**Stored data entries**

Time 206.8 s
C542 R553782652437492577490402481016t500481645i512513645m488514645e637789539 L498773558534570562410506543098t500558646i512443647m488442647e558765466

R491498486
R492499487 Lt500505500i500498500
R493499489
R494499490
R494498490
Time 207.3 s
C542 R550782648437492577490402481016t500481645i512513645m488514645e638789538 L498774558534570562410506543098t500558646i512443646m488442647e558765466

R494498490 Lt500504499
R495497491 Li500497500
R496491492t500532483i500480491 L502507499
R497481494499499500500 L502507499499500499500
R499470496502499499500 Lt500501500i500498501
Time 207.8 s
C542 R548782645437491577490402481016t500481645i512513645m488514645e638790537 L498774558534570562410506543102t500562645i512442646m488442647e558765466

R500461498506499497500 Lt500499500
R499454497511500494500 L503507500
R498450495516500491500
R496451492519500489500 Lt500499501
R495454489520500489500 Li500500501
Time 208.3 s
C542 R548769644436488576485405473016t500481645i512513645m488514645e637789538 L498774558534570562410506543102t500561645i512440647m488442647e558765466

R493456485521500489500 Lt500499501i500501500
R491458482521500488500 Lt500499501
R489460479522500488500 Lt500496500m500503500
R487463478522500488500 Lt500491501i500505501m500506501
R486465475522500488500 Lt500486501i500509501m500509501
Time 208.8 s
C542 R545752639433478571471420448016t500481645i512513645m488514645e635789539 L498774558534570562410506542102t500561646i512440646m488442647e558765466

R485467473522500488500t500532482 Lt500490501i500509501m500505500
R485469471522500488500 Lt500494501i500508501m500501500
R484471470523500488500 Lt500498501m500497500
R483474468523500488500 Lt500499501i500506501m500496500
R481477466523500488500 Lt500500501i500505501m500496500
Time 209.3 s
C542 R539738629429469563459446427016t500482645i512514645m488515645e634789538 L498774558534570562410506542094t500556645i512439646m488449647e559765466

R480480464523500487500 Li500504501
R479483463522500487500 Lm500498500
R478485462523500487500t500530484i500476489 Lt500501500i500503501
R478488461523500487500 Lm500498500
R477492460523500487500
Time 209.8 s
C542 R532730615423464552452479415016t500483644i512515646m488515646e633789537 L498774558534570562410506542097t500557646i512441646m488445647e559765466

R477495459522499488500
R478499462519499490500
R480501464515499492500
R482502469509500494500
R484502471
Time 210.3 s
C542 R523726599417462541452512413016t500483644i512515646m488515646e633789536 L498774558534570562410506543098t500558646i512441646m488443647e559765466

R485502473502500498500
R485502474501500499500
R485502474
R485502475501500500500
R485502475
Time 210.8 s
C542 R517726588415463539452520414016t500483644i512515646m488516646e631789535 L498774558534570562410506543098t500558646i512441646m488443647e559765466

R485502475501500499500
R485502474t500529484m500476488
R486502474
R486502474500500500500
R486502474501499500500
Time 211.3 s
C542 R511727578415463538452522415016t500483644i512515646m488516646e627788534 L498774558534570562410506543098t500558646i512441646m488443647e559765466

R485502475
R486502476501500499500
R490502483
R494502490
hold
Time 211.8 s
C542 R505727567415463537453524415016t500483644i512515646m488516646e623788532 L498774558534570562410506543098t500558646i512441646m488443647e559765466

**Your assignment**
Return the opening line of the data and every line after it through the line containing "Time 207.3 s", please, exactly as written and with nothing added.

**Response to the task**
Time 206.8 s
C542 R553782652437492577490402481016t500481645i512513645m488514645e637789539 L498773558534570562410506543098t500558646i512443647m488442647e558765466

R491498486
R492499487 Lt500505500i500498500
R493499489
R494499490
R494498490
Time 207.3 s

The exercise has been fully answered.